The summed semantic cloze scores¹² correlated on average .606 with the reading ability scores and .604 with the vocabulary scores (see Table 6).¹³ The exact cloze score correlated slightly lower (reading ability: mean r_s= .564; vocabulary: mean r_s= .558; cf. McKenna, 1976). Given that well-established, standardized tests of reading ability have been found to correlate moderately with each other at between .31 and .79 (Cutting & Scarborough, 2006; Keenan, Betjemann, & Olson, 2008); a mean correlation of .60 (with an even higher median) suggests that the HyTeC-cloze test does not underperform compared to other established reading ability tests.

Table 6.

Summary of Spearman’s rho correlations calculated over cloze test versions (k = 120).

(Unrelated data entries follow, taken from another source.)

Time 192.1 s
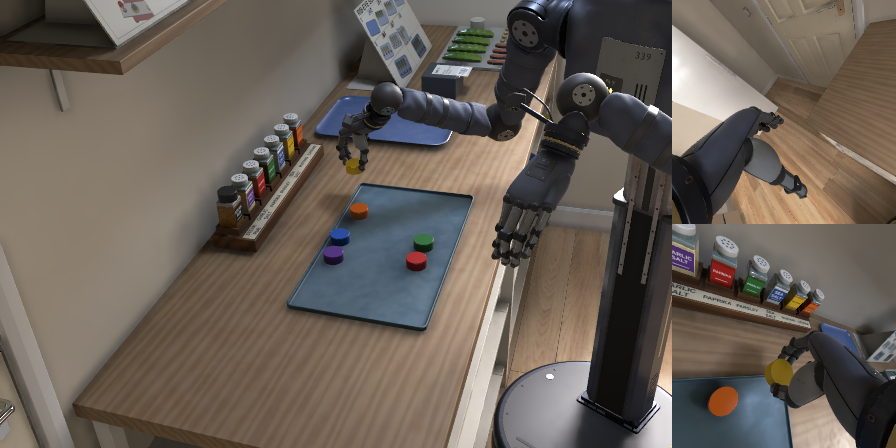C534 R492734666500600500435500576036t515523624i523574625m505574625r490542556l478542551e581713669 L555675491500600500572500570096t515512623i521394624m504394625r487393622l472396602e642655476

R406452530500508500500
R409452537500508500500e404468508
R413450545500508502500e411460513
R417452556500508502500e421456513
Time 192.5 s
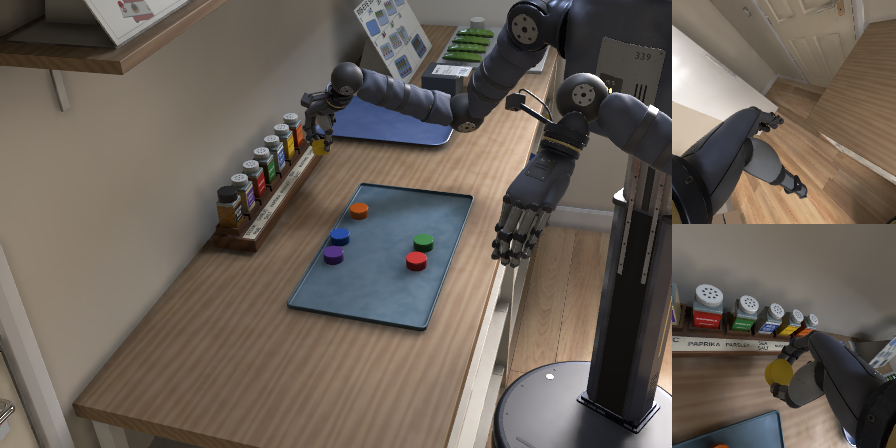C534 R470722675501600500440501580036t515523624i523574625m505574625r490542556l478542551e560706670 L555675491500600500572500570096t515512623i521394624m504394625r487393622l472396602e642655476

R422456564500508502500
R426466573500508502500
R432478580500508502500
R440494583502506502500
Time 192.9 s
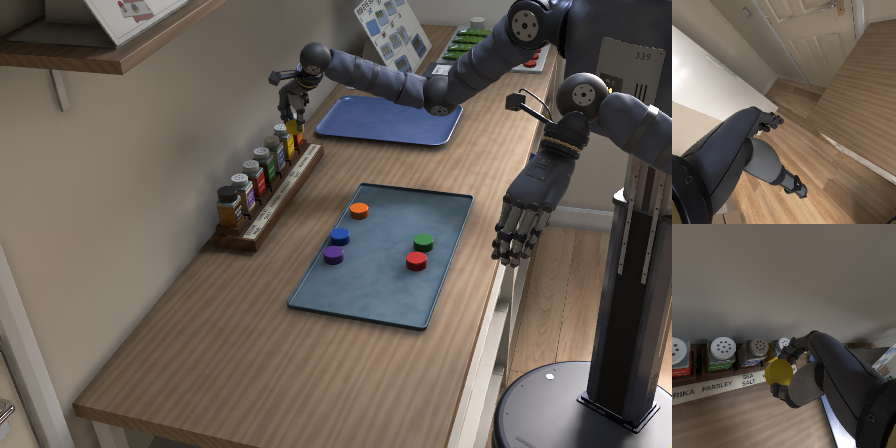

Correlation	M r _s	SD r _s	Mdn r _s	Min. r_s	Max. r_s
Semantic score – Reading ability	.606	.137	.621	.161	.856
Semantic score – Vocabulary	.604	.125	.609	.220	.839
Exact score – Reading ability	.564	.154	.587	.047	.832
Exact score – Vocabulary	.558	.143	.569	.105	.870

In addition to the standardized test scores, we have some data that can indicate how our participants would have performed had we used the same texts but a different assessment method. A selection of eight texts was used in an eye-tracking study (see Kleijn, 2018). Within this study, text comprehension was assessed with multiple-choice questions. One hundred and eighty-one ninth-grade students participated in this study. After reading each text, the students answered eight questions that appeared one-by-one on the computer screen. The questions were designed to assess comprehension of the main points of the text. The students were not able to look back in the text when answering these questions. Mean scores were calculated per text and education level and then compared to the corresponding mean cloze scores. The multiple-choice score correlated .525 (p = .008) with the semantic cloze scores and .389 (p = .060) with the exact cloze scores.

Known-group validity

A good assessment method has to be sensitive to known differences in comprehension levels (i.e., known-group validity). The readers in the sample were enrolled in different levels of education and differ in age. Furthermore, 30 texts that were clozed were taken from school books written for different education levels and grades, the other 30 were public information texts. Thus, we have strong reasons to believe there should be a lot of variance in the sample: between students and between texts. The HyTeC-cloze must be sensitive enough to show this variance. It must be able to discriminate between students with different reading abilities and it must also be able to discriminate between different texts and even between text versions in experimental setups.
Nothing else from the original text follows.